Comment: Johnson's High Speed Digital Design (1993) is widely cited as the definitive book on signal integrity for digital design. I've had it on my bookshelf now for about 4 years, but to be honest: I regret buying it.
The subject overview is definitely useful; however, as some have pointed out, the theoretical coverage isn't very good. Johnson presents a lot of equations, but without giving readers an intuitive understanding of what's really going on.
Also, IMO, Johnson isn't a good writer. He lacks depth and the ability to explain things clearly. To be honest, to learn signal integrity, there isn't really a good book out there.
Rating: 2
Summary: Useful book if you need a cook book, however ........
Comment: This book is useful if you want to have a long series of equations available in one place to jog your memory. But if you want to learn something useful and practical- and real-world - then perhaps you would be better off doing a web search for application notes, tutorial papers, and articles, particularly from semiconductor manufacturers, and vendors of high-performance test equipment such as Agilent, Tektronix, and others.
To take one example (page 134,) Johnson purports to describe problems associated with a wire-wrapped prototype processor board containing TTL devices operating at high edge rates ( 2 ns.) According to Johnson, the design engineers failed to realize that the circuits would ring excessively, making the board unusable. To "prove" this he posits a model consisting of a 30 ohm TTL driver, with a 2 ns rise time, a 4" length of wire with 89 nH of self inductance, and a 15pf load - a series LRC circuit. Yes, this circuit will ring wildly, but the model is totally incorrect. The TTL input is not considered, which has a relatively low input impedance in the low state since it is current operated. This circuit -effectively a parallel LRC - does not ring nearly as much, as any experienced engineer knows. As a reality check, remember that wire wrap was successfully used for years by thousand of engineers. To listen to Johnson, though, this technology is almost unusable. Wire wrap circuits do ring, but under his example, the real amount of overshoot/undershoot is well within the limits of TTL. Further, no real circuit produces textbook looking traces, so the role of experience is to learn what worst-case design means, and what is acceptable for good manufacturing yield. Lesson: real experience teaches you how to produce correct, functional models. An incorrect model will cause you grief.

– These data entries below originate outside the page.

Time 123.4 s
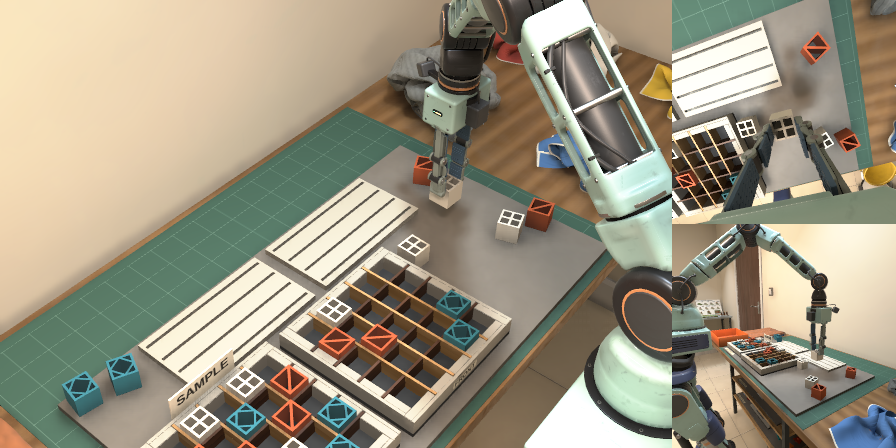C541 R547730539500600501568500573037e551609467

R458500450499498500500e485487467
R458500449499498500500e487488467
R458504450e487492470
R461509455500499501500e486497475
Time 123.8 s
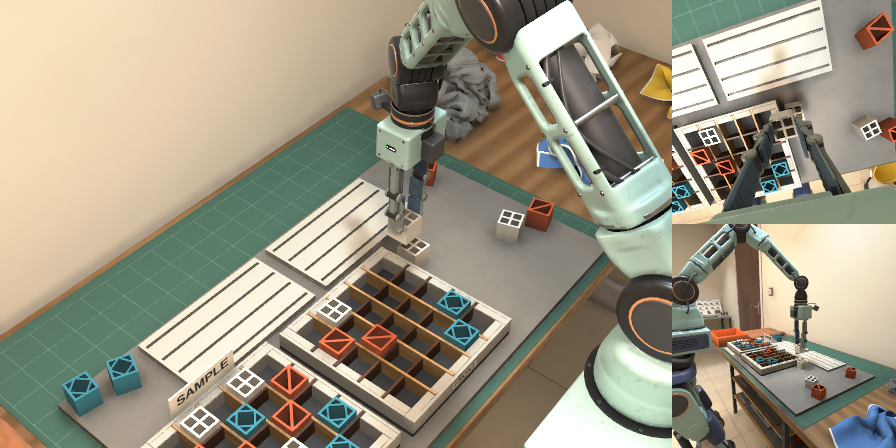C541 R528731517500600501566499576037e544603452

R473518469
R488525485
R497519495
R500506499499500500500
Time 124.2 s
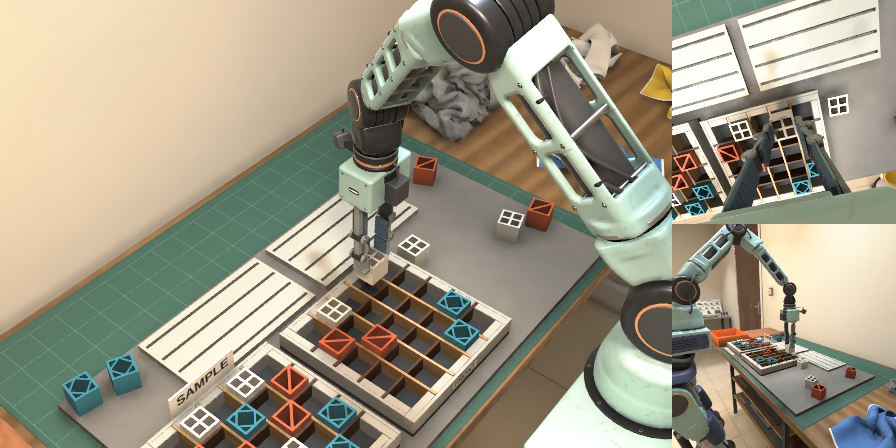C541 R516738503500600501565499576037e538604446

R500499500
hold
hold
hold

Much could have been done here, to be useful, by way of analysis and of recommendation. The wire should have been modeled as part of a transmission line, not as a lumped element, which any high speed digital design engineer would know, and the idea of terminating a transmission line should have been introduced. This is standard fare. Even with the series LRC, instead of deriving the formula for critical damping, he instead says: "This approximation (reduce Q to .5) is derived from the solution to a second order linear differential equation describing an RLC low pass filter. First find the point at which the derivative of the solution passes through zero (a maximum point) and then evaluate the solution at that point."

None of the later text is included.